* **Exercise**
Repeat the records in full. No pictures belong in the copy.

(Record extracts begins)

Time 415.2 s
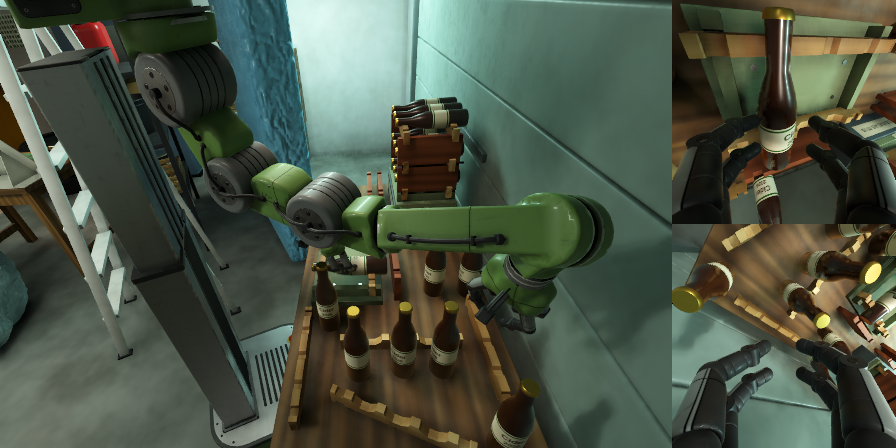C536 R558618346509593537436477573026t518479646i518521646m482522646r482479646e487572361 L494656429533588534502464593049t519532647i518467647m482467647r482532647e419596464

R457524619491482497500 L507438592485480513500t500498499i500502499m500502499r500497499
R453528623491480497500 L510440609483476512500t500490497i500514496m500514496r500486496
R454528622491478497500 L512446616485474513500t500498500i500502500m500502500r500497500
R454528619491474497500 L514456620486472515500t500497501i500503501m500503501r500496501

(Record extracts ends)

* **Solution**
Time 415.2 s
C536 R558618346509593537436477573026t518479646i518521646m482522646r482479646e487572361 L494656429533588534502464593049t519532647i518467647m482467647r482532647e419596464

R457524619491482497500 L507438592485480513500t500498499i500502499m500502499r500497499
R453528623491480497500 L510440609483476512500t500490497i500514496m500514496r500486496
R454528622491478497500 L512446616485474513500t500498500i500502500m500502500r500497500
R454528619491474497500 L514456620486472515500t500497501i500503501m500503501r500496501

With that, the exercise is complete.